For convenience of use, all retrofit estimates are related to the floor area of shelters, assumed to be single-storey buildings. The estimates may then be adjusted for particular cases of buildings greater than one storey.
4.2 Roofing
Vulnerability to hurricanes occurs principally with lightweight roofs. In the shelters which were examined, these roofs were covered with corrugated metal sheeting in the main. Corrugated asbestos sheeting can also be found as roofing for shelters.
The chosen material for retrofitting or replacement of roofing is 24-gauge, corrugated, galvanised, steel sheeting. The profile is assumed to be "industrial" or trapezoidal and not arc-tangent. This profile would permit valley fasteners used in conjunction with 20-mm washers. (Ridge fasteners require cyclone washers and under-ridge spacers for equivalent strength. Such a system is reliable but more expensive than the proposed system.)
In computing the estimate related to floor area, the assumption was made that the roof area is 35% greater than the floor area.
The estimate for replacing the entire roof sheeting is EC$11.75 per square foot of floor area.
If the roof sheeting is satisfactory and all that is required is additional (or better) fasteners, then the estimate for the fasteners and their installation would be EC$2.75 per square foot of floor area.
4.3 Windows
The protection of all windows and other openings (such as breeze blocks and mesh-protected openings) is to be provided by plywood hurricane shutters. Other approaches would include the installation of proprietary shutter systems and the replacement of glazed windows with laminated glass systems tested to South Florida Building Code standards. Both of these satisfactory alternatives would be more costly than the plywood shutters.
It is assumed that plywood shutters (made of 20-mm form plywood and painted for increased life) would be specifically fabricated and marked to match all windows and other openings. They would then be kept in storage and installed at least once each year, in advance of the hurricane season, as a trial run and to ensure that all components are in good condition.
The shutters are intended to be secured to the walls surrounding the openings with stainless steel bolts. The bolts will be fixed permanently into the walls and matching washers and nuts will be provided. Alternatively, female sockets can be cast into the walls to be flush with the wall surface with the bolts being the movable part of the securing device.

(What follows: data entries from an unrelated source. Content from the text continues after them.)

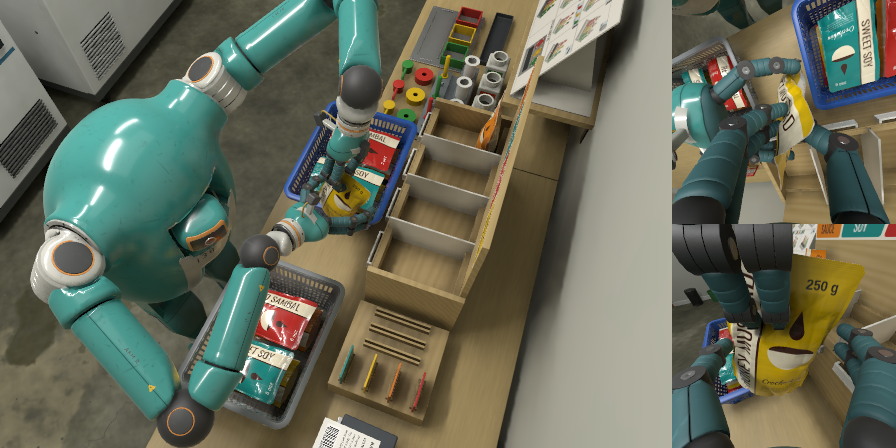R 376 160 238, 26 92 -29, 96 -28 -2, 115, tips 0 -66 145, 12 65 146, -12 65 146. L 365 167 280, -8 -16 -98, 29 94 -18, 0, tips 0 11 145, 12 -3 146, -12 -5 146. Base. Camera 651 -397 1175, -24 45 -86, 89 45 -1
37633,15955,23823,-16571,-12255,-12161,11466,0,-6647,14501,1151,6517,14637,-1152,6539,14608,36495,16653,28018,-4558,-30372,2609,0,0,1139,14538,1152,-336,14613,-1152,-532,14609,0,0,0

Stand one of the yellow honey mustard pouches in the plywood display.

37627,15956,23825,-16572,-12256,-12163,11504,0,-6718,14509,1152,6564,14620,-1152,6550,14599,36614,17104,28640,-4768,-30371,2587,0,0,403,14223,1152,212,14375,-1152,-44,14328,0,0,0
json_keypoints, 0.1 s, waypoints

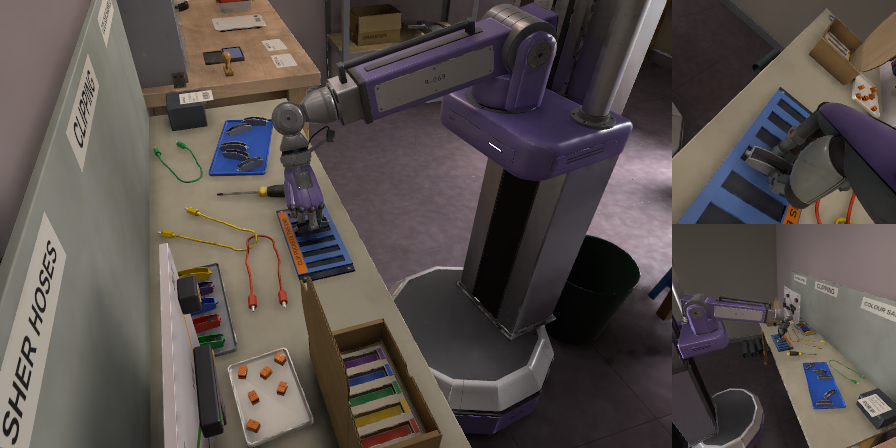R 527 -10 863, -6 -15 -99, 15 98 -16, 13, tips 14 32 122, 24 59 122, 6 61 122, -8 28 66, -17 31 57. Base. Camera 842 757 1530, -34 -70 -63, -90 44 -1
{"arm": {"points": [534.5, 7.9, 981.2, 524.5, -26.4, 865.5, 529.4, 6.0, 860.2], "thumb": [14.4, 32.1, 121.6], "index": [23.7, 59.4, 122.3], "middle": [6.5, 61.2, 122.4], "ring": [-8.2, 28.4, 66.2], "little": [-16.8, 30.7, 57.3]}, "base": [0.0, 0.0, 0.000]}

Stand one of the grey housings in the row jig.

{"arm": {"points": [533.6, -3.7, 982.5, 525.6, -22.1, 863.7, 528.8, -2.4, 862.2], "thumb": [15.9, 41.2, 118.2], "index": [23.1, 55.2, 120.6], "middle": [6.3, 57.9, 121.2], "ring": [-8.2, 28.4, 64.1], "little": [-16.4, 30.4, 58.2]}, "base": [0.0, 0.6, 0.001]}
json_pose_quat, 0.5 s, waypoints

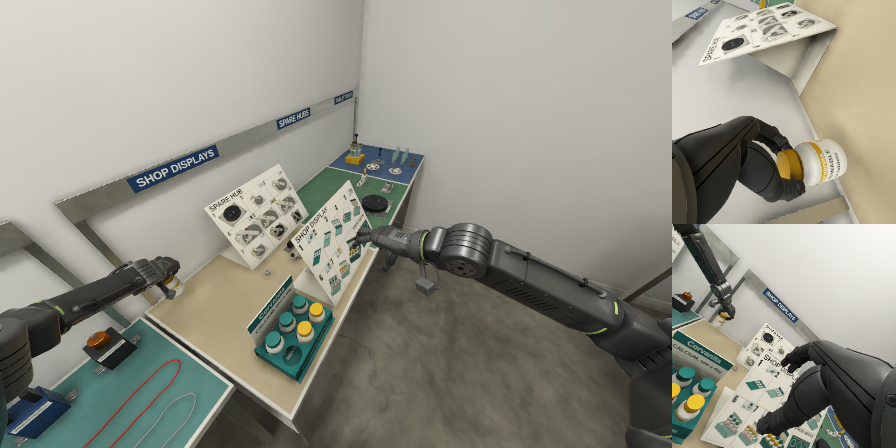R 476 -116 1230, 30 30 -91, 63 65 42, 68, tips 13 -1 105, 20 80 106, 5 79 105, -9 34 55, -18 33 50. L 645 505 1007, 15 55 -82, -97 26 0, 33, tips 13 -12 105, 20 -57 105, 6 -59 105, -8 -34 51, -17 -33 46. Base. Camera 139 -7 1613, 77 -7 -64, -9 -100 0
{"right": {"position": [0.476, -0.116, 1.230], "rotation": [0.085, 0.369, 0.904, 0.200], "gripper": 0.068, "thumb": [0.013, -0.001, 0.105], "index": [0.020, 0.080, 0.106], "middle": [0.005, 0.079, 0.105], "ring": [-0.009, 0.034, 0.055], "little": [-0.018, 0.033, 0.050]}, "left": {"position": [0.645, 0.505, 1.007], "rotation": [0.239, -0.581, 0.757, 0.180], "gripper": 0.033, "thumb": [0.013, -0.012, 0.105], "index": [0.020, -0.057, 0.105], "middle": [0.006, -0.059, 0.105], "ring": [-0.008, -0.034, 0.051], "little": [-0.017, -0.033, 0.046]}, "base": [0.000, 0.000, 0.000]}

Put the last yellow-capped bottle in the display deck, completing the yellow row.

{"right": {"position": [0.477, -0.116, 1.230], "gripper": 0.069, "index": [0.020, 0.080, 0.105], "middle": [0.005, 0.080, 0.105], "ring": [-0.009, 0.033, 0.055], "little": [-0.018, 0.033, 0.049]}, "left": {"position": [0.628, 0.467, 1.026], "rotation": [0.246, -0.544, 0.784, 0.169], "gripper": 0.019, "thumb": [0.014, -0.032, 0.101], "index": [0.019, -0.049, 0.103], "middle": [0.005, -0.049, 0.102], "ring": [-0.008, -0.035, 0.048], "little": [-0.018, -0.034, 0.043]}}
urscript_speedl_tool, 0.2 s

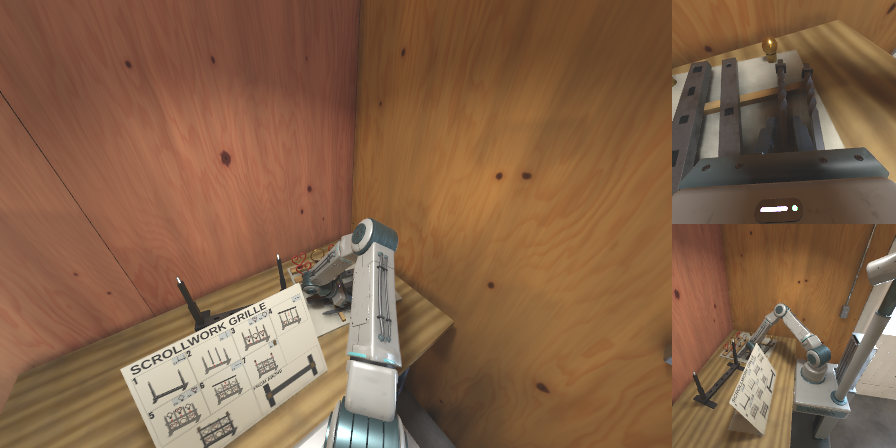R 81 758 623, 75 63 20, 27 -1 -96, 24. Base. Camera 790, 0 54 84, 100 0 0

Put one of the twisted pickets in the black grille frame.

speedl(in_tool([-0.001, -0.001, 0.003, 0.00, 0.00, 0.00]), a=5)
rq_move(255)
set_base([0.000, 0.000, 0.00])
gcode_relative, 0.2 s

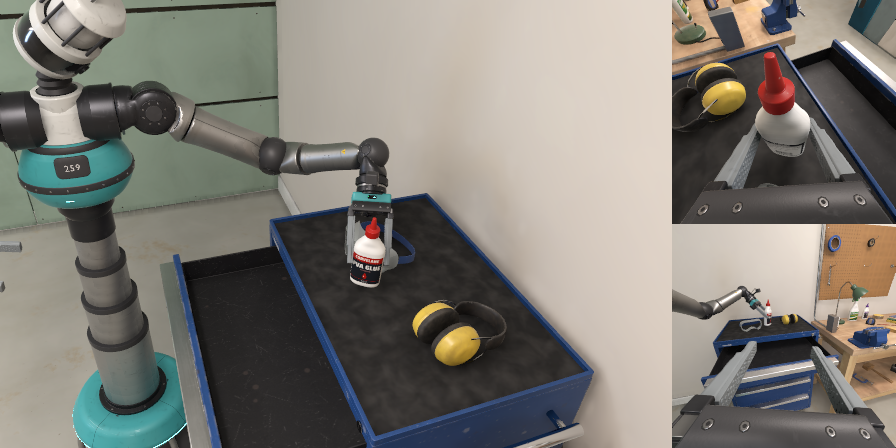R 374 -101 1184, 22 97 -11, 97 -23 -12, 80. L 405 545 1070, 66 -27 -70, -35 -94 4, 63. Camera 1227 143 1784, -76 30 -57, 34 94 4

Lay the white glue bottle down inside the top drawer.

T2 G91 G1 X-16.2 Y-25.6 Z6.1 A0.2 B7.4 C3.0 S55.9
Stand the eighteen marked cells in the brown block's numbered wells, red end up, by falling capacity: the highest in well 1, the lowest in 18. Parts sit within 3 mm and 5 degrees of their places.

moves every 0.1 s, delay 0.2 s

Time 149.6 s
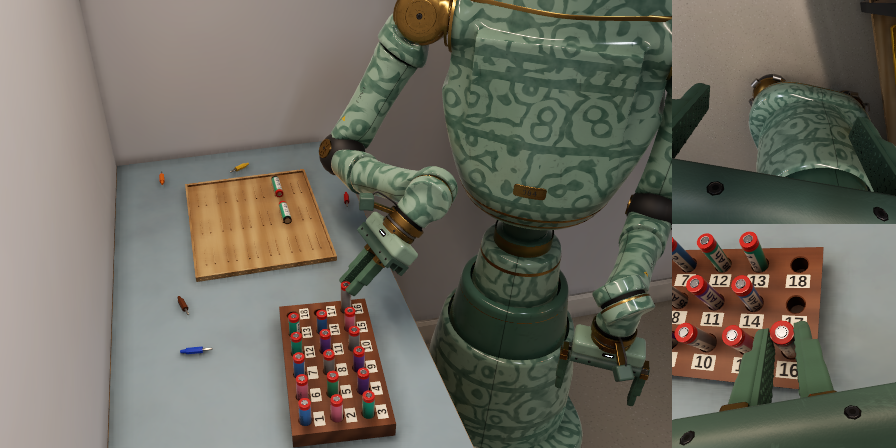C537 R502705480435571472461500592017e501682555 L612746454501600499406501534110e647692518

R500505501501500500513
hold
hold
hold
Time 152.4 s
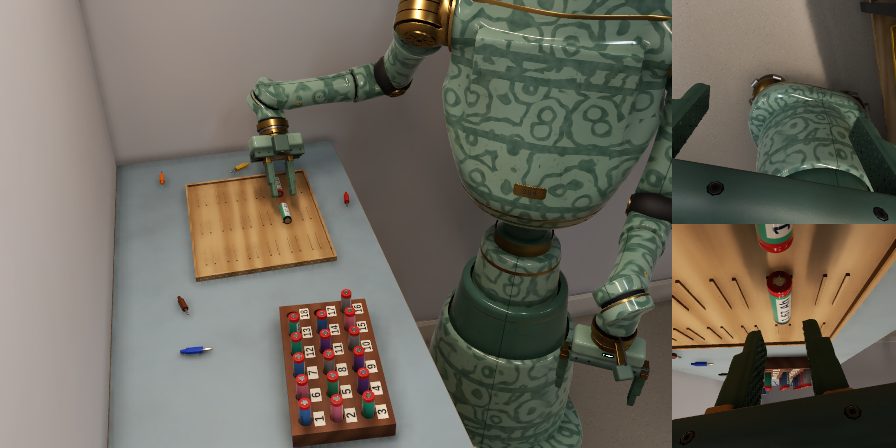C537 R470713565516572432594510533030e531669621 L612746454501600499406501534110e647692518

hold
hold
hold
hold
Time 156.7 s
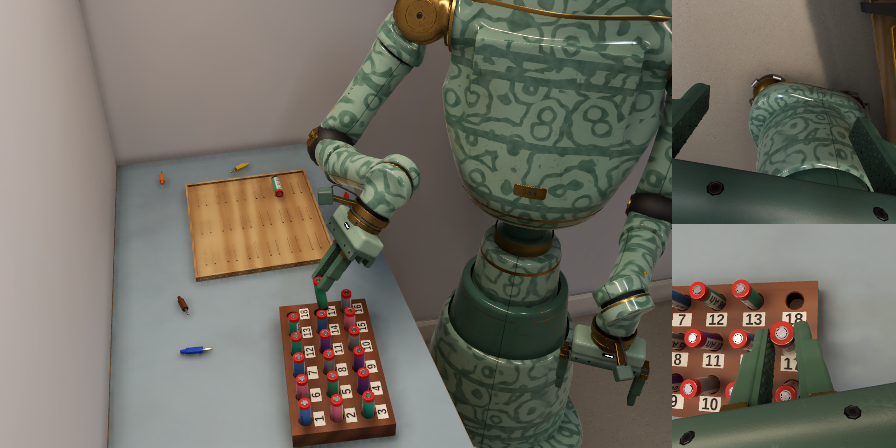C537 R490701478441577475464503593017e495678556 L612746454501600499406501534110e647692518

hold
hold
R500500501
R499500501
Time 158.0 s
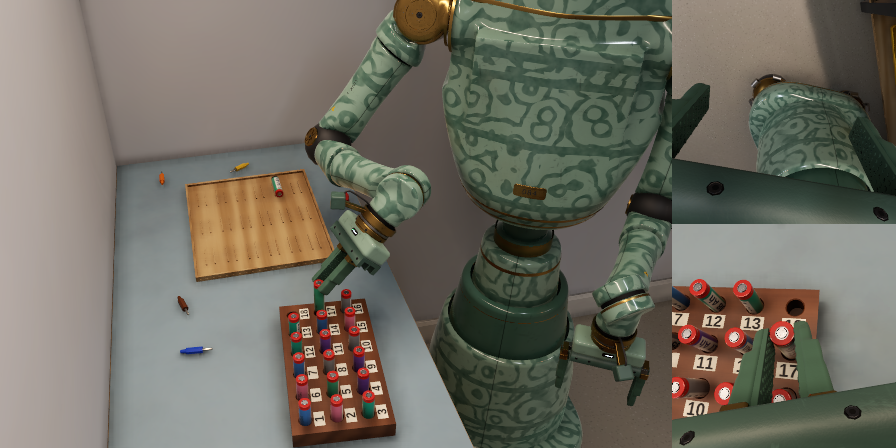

The shutters will provide protection against wind, flying debris and rain. Such protection can never be guaranteed to be 100% effective but will greatly improve the security of the shelters.
The estimate for providing shutters for all windows and other openings is EC$6.50 per square foot of floor area. Window area is assumed to be 33% of floor area.
If shutters exist but their adequacy is in doubt, then an estimate of EC$1.00 per square foot of floor area could be used for upgrading the shutters.
4.4 External Doors
It is assumed that the doors are, themselves, sufficiently strong to withstand the wind forces and flying debris. The common problem with external doors is the inadequacy of the hinges and latches.
Two approaches are suggested. It is often possible to provide adequate security simply by installing bolts at the free corners of doors. If this is not sufficient then braces could be the answer. This latter approach is estimated here.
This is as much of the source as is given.